Like many other statisticians, including academics, I feel his characterizations of statisticians are inaccurate, however, and that his approach to caution is overly simplistic. That is the essence of my views (and, as I indicated, I am not alone). There are many possible reasons for these discrepancies, I will not speculate here as to Why. 😊

That “you can’t answer a question if you have no words to ask it” is certainly true. Practicing statisticians - as opposed to theoretically focused academics - work closely with their clients, who are specialists in a specific area. The language of that field largely defines the language of causation used in a particular context. That is why there has been no universal causal framework, and why statisticians in psychology, healthcare and economics, for instance, have different approaches and often use different language and mathematics. I myself draw upon all three, as well as Pearl’s. The utility of each, in my 30+ years’ experience, is case-by-case. There are also ad hoc approaches (some questionable).

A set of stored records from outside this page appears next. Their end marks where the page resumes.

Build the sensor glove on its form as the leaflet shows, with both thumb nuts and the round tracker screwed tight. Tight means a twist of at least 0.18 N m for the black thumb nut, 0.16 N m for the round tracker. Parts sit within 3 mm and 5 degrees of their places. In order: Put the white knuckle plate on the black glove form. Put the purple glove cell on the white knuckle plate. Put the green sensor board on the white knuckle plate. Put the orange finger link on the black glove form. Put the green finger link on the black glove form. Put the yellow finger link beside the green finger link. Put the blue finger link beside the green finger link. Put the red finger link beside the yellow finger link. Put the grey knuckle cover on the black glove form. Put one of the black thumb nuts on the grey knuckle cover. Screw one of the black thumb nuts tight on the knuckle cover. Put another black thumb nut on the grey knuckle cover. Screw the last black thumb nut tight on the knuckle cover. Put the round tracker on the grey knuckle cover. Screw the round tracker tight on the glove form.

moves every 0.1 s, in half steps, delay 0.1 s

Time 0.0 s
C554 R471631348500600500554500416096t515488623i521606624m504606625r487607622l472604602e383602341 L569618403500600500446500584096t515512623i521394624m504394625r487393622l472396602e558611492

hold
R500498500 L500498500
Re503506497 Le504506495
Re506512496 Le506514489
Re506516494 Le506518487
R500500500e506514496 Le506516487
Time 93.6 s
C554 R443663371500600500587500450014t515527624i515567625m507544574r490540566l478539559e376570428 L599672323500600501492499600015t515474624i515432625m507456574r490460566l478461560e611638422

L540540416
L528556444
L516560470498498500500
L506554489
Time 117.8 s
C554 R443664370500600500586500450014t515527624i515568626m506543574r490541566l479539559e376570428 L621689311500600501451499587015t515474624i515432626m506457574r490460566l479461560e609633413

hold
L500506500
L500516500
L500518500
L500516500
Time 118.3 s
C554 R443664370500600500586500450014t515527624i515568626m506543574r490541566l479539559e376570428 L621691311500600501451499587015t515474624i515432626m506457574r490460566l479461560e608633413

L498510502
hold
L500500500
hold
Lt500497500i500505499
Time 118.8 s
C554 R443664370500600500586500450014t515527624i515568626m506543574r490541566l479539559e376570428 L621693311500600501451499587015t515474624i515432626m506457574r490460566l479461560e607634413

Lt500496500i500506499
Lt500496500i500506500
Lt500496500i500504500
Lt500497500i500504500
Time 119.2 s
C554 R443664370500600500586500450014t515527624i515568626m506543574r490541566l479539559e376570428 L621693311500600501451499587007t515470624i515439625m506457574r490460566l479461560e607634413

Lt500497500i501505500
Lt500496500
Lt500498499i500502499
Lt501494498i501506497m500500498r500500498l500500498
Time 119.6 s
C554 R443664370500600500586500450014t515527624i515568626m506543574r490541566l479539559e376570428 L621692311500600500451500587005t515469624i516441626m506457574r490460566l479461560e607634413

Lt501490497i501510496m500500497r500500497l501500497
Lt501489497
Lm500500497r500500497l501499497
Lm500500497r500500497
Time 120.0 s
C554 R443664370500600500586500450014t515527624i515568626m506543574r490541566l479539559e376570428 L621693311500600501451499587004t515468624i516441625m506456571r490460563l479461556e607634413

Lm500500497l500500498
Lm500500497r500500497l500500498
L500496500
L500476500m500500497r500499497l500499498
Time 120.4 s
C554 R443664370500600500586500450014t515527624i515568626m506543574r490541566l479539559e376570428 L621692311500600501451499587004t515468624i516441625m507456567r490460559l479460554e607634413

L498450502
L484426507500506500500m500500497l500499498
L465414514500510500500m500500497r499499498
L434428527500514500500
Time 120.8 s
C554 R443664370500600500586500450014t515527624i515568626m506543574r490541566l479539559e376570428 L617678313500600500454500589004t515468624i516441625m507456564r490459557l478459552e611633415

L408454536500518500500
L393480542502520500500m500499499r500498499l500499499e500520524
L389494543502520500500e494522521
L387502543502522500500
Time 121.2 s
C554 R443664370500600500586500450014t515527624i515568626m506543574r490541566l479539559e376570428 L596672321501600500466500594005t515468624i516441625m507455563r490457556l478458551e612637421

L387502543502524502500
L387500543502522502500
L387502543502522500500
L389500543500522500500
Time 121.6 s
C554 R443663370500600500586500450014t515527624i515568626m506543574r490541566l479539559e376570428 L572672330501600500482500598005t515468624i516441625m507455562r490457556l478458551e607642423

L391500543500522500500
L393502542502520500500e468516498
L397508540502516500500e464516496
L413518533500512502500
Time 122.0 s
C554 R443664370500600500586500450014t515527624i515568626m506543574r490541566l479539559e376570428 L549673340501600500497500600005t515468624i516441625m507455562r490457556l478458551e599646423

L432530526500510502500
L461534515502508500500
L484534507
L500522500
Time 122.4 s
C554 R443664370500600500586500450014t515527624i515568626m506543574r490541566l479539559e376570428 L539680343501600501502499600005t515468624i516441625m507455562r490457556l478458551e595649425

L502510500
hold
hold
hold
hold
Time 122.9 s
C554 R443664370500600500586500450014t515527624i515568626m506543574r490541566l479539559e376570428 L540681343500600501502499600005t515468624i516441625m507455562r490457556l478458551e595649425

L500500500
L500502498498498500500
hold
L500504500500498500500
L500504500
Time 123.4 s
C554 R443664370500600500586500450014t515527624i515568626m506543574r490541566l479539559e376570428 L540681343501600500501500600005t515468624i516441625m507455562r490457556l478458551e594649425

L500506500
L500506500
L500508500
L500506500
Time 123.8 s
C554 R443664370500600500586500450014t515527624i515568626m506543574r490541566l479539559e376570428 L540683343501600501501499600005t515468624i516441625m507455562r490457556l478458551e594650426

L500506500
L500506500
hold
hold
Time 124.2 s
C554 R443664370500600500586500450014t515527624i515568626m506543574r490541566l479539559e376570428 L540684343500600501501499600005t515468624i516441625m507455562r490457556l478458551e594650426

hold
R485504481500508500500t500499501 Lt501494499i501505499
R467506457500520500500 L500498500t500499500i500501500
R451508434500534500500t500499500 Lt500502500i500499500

He claims that “…even today, only a small percentage of practicing statisticians can solve any of the causal toy problems presented in the Book of Why” yet provides no evidence of this. They are not difficult, and claims are not evidence. Furthermore, the examples he gives in “Every chapter of The Book of Why” of the failure of statistics are, in general, not compelling and were part of the motivation for the article in the first place.

Simpson’s paradox in its various forms is something that generations of researchers and statisticians have been trained to look out for. And we do. There is nothing mysterious about it. (This debate regarding Simpsons, which appeared in The American Statistician in 2014, and which I link in the article, hopefully will be visible to readers who are not ASA members.)

Mediation, often confused with moderation, can be a tough nut to crack. Simple path diagrams or DAG with only few variables will frequently be inadequate and may badly mislead us. In the real world of a statistician, there are frequently a vast number of potentially relevant variables, including those we are unable to observe. There are also critical variables that, for many reasons, are not included in the data we have to work with and cannot be obtained. Measurement error may be substantial - this is not rare - and different causal mechanisms for different classes of subjects (e.g., consumers) may be in operation. These classes are often unobserved and unknown to us.

I should make clear that I greatly appreciate Pearl’s efforts at bringing the analysis of causation into the spotlight. I would urge statisticians to read him but also consult (as I do) with other veteran practitioners and academics for their views on his writings and on the analysis of causation. There are many ways to approach causation and Pearl’s is but one. As Pearl himself will be aware, to this day, philosophers disagree about what causation is, thus to suggest he has found the answer to it is not plausible in my view. Real statisticians know better than to look for a Silver Bullet.